We report on investigating the structural and electronic properties of semiconducting and insulating layers produced in a process resembling percolation in a unique cold plasma fabrication method (plasma-enhanced chemical vapor deposition-PECVD). Amorphous carbon-tin films (Sn-C) produced from tetramethyl tin (TMT) with an acoustic-frequency glow discharge in a three-electrode reactor were investigated. The layers, after air exposure, oxidized to SnO 2 /Sn-C. Depending on the coupling capacitance applied to the plasma reactor, the films could be obtained in the form of an amorphous semiconductor or an amorphous insulator. We assume that the semiconductor consists of an internal network of channels auto-organized during deposition.
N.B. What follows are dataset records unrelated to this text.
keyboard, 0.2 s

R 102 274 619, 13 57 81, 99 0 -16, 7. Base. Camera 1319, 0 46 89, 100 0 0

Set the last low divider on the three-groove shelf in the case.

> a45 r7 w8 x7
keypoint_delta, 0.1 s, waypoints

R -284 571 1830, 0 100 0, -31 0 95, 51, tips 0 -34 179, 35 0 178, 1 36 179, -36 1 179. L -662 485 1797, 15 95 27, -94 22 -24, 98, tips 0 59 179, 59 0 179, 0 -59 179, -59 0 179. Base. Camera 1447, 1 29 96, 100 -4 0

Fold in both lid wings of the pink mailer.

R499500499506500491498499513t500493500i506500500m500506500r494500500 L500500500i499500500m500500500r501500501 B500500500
The insulator does not demonstrate any internal structure features. An investigation on conductive filaments creating low-dimensional (LD) nanojunctions in the semiconductor and the location of energetic levels in the insulator was performed. The main parameters of the electronic band structure of the insulating film, such as the transport gap E G (5.2 eV), optical gap E opt (3.1 eV), electron affinity Χ (2.1 eV), and ionization potential J (7.3 eV), were determined. We have demonstrated a simple approach for developing a catalyst candidate consisting of amorphous semiconductor-insulator nanojunctions for (photo)catalytic hydrogen evolution or CO 2 reduction.